Location: Full remote
Job Type: Full-time
About the Role:
From 5411Hub, we are looking for a Senior Machine Learning Engineer with solid experience in MLOps to develop and implement end-to-end machine learning systems — from training pipelines to inference services in production.
You’ll collaborate with data scientists and software engineers to ensure scalable, efficient, and production-ready solutions. This role combines robust engineering, flow automation, and a culture of shared ownership within a challenging and global technical environment.
🔧 Key Responsibilities
- Design, build, and maintain automated MLOps systems.
- Implement training pipelines and inference services in production.
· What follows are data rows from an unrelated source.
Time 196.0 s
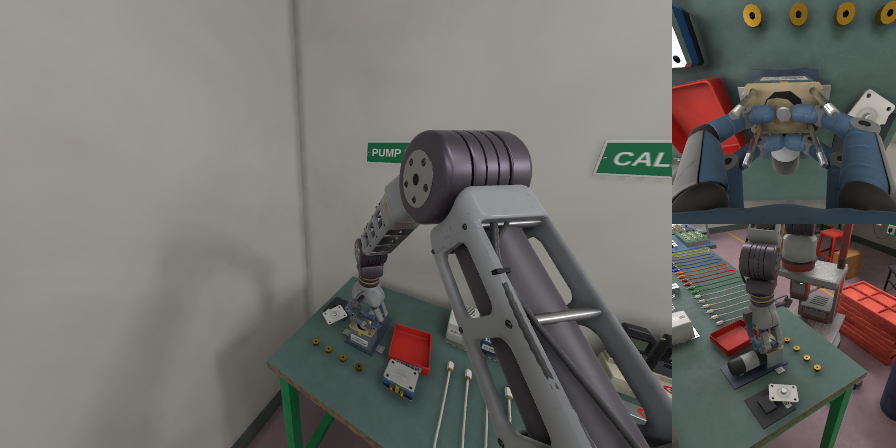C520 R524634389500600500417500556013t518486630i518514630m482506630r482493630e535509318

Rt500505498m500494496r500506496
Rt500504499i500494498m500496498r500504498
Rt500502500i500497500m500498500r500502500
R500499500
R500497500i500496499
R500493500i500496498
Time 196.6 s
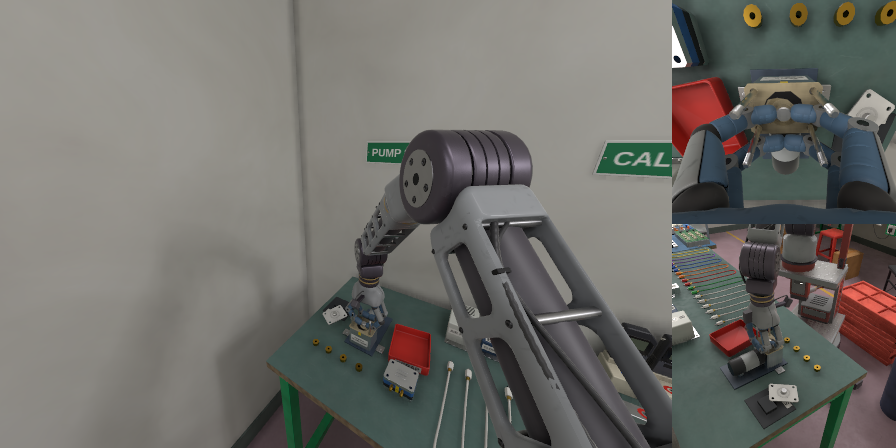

- Integrate models into production environments alongside data scientists and software engineers.
- Ensure best practices in model versioning, monitoring, and deployment.
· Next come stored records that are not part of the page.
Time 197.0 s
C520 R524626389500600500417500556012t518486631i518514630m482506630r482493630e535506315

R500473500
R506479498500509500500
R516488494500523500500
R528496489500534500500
- Participate in on-call rotations to guarantee service availability and resilience.
✅ Requirements
- Experience with containerization and microservices (Docker or similar).
- Expertise in pipeline automation, CI/CD integration, and model monitoring.
- Knowledge of model serving tools (TensorFlow Serving, TorchServe).
- Strong Python skills and experience with data science frameworks (NumPy, pandas, PyTorch, TensorFlow).
- Experience with AWS (EC2, S3, EKS) and tools like Kubeflow Pipelines, MLflow, FastAPI.
- Practical knowledge of Apache Spark and job optimization.
- Solid engineering practices: version control, testing, code review.
- Advanced English and excellent collaborative communication skills.
💡 Nice to Have
Foundations in Kubernetes (pod deployment, resource management).
Experience developing APIs with FastAPI.
Knowledge of Terraform for infrastructure automation.